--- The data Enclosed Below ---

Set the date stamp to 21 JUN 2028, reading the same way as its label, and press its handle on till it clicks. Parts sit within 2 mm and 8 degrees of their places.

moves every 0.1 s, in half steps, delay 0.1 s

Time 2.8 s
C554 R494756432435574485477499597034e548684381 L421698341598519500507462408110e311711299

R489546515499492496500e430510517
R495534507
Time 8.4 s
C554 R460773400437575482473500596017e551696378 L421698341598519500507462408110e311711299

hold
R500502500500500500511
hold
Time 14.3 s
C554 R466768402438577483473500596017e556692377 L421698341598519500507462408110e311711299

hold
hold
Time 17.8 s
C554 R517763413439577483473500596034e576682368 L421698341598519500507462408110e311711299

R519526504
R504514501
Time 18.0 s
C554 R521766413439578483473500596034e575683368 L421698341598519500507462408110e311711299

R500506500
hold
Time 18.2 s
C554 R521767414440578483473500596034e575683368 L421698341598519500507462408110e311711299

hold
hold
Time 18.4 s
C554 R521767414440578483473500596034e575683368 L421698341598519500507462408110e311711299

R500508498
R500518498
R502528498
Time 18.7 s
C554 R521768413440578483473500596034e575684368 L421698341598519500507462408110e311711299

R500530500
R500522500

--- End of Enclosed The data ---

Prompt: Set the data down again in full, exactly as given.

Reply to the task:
Set the date stamp to 21 JUN 2028, reading the same way as its label, and press its handle on till it clicks. Parts sit within 2 mm and 8 degrees of their places.

moves every 0.1 s, in half steps, delay 0.1 s

Time 2.8 s
C554 R494756432435574485477499597034e548684381 L421698341598519500507462408110e311711299

R489546515499492496500e430510517
R495534507
Time 8.4 s
C554 R460773400437575482473500596017e551696378 L421698341598519500507462408110e311711299

hold
R500502500500500500511
hold
Time 14.3 s
C554 R466768402438577483473500596017e556692377 L421698341598519500507462408110e311711299

hold
hold
Time 17.8 s
C554 R517763413439577483473500596034e576682368 L421698341598519500507462408110e311711299

R519526504
R504514501
Time 18.0 s
C554 R521766413439578483473500596034e575683368 L421698341598519500507462408110e311711299

R500506500
hold
Time 18.2 s
C554 R521767414440578483473500596034e575683368 L421698341598519500507462408110e311711299

hold
hold
Time 18.4 s
C554 R521767414440578483473500596034e575683368 L421698341598519500507462408110e311711299

R500508498
R500518498
R502528498
Time 18.7 s
C554 R521768413440578483473500596034e575684368 L421698341598519500507462408110e311711299

R500530500
R500522500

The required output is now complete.